JP2003315606A - Waveguide type optical module - Google Patents

Abstract

<P>PROBLEM TO BE SOLVED: To provide a waveguide type optical module which has a low power consumption and is low in cost. <P>SOLUTION: The heat of a sheet heater 3 is confined by an optical waveguide 1, a gel-state silicone adhesive 10, and positioning members 4 and 5, so the heat can efficiently be conducted to the optical waveguide 1. Further, the module is of simple constitution such that the optical waveguide 1 is fixed with the gel-state silicone adhesive 10, so there is no influence of external forces of vibration, a shock, etc., and the cost is reducible. Further, there is not stress caused before by a setting shrinkage of an adhesive. Further, no heterogeneous material is used, so stress due to thermal strain of a package exerts no influence on optical characteristics of the optical waveguide 1. <P>COPYRIGHT: (C)2004,JPO

Description

Detailed Description of the Invention

[0001]

BACKGROUND OF THE INVENTION 1. Field of the Invention The present invention relates to a waveguide type optical module.

[0002]

2. Description of the Related Art With the development of WDM transmission technology, optical device products using optical waveguides are being rapidly put into practical use.
The optical waveguide is an optical circuit obtained by depositing a quartz core, which is an optical signal transmission line, on a quartz or silicon substrate.
The refractive index changes with changes in temperature and physical stress exerted on the core, and the optical characteristics change.
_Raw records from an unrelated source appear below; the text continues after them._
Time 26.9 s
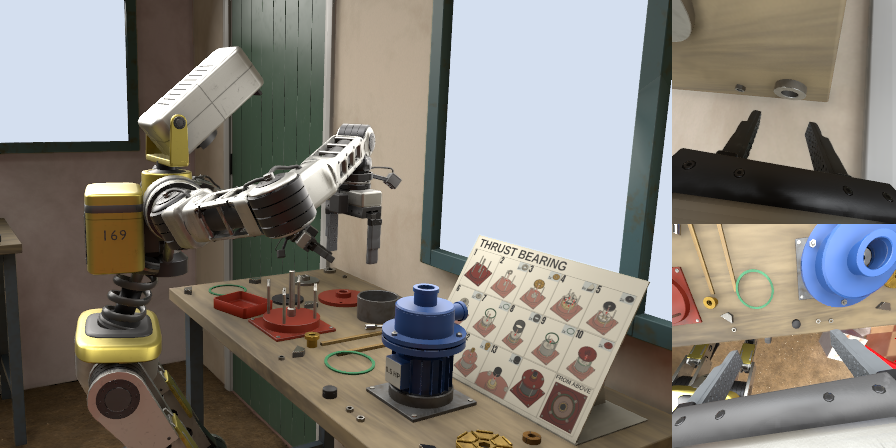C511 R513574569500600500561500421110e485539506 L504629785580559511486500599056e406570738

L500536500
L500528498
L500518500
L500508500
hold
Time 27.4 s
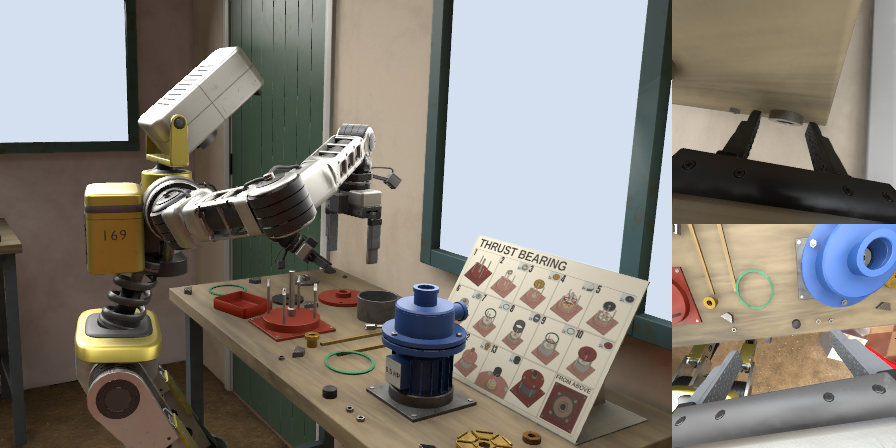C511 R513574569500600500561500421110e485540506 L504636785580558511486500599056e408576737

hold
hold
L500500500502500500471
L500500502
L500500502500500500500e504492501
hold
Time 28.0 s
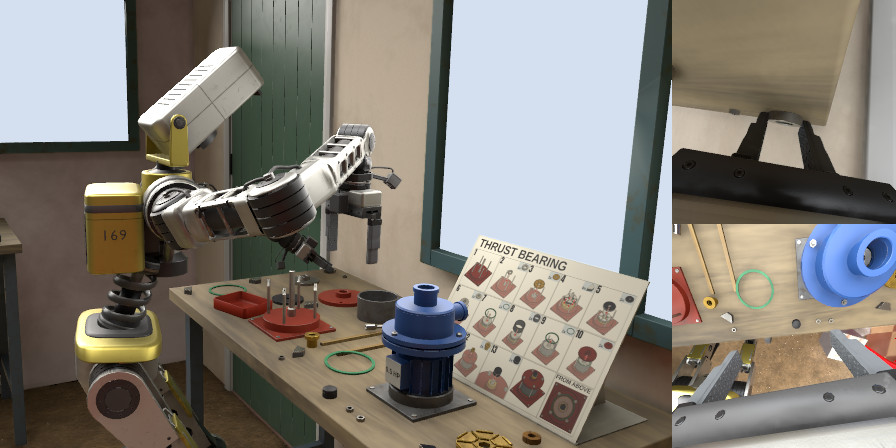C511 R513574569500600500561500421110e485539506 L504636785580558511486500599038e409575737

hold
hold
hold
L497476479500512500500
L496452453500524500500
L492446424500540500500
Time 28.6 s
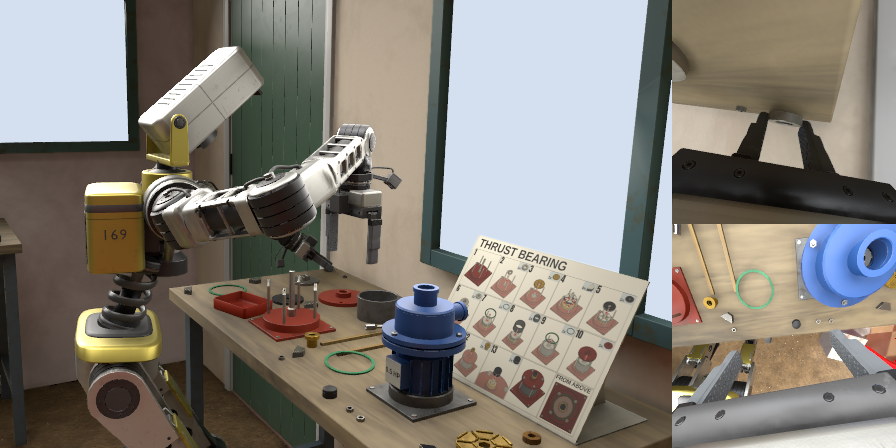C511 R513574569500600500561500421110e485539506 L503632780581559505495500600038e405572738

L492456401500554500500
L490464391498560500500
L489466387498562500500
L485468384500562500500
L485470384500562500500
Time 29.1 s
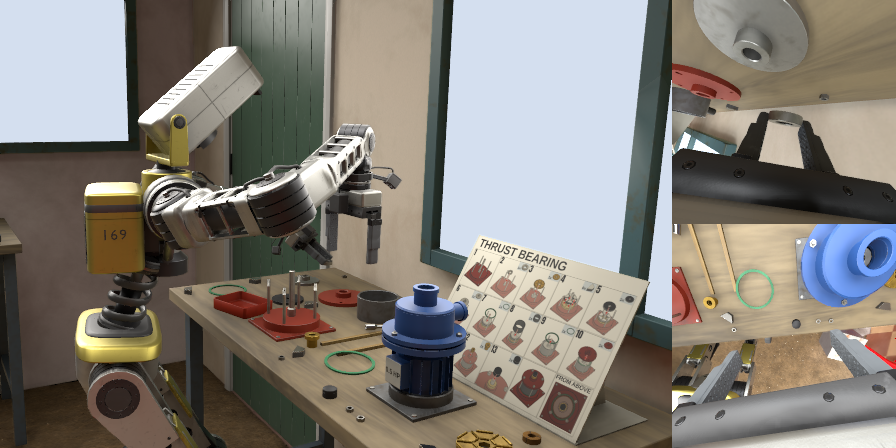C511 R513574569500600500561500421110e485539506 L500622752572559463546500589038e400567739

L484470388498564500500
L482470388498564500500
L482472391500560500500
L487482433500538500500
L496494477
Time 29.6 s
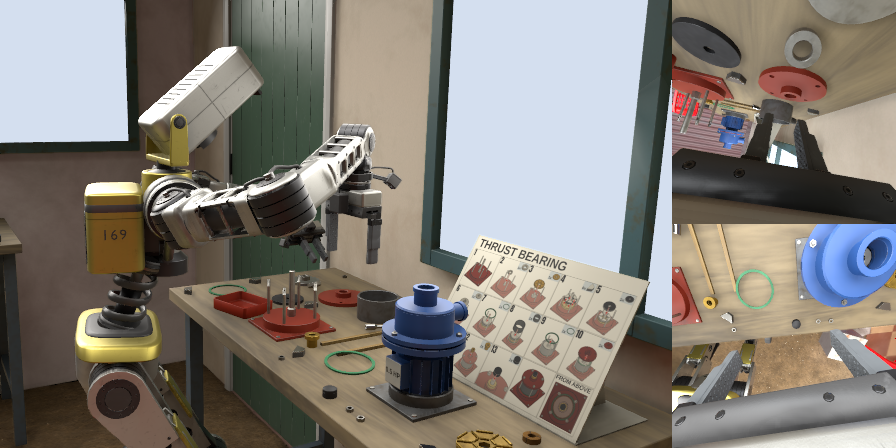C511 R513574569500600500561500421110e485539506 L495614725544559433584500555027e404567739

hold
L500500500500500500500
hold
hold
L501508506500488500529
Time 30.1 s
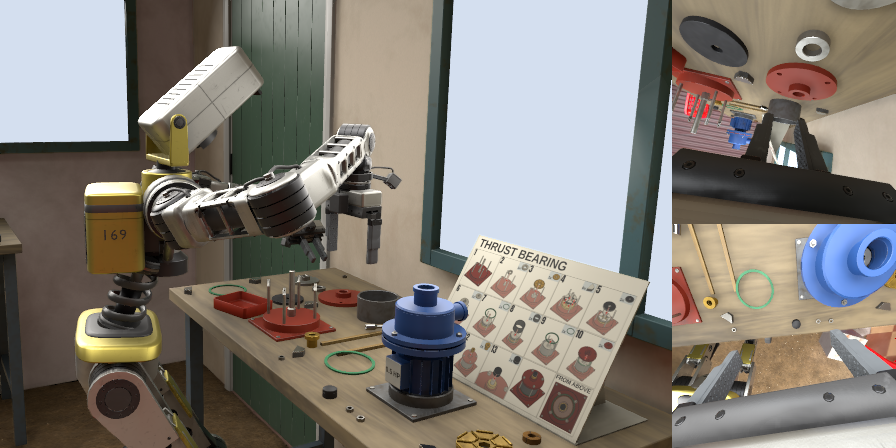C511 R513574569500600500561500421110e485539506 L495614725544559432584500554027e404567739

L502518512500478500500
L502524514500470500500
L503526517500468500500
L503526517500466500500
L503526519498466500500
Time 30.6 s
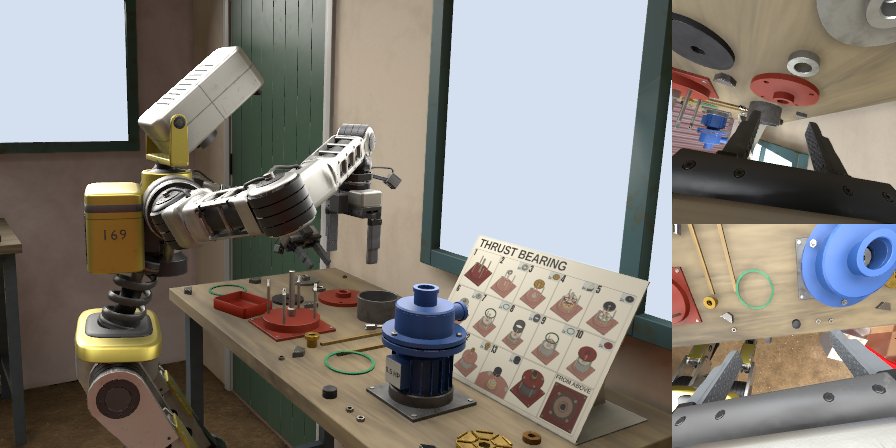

Therefore, such an optical waveguide is always housed in a module having a function of adjusting the temperature within a certain temperature range. Further, the structure for accommodating the optical waveguide must be such that no stress is exerted on the optical waveguide or the change in thermal stress is small. As a method of maintaining the optical waveguide at a constant temperature, there is a method of incorporating a heater or a Peltier element in the module to adjust the temperature.

[0003]

By the way, in recent years, while the demand for low power consumption is increasing, the power required for temperature control is set to about 2 to 6 W. In this case, how to efficiently heat and hold the optical waveguide is a technical subject, and researches are being actively conducted at present. Up to now, the package of the optical module has a double structure to keep the heat dissipation of the optical waveguide low, or the package wall is doubled and the atmosphere inside the wall is filled with a gas with a low thermal conductivity to release the optical waveguide. It is reported that the amount of heat is kept low.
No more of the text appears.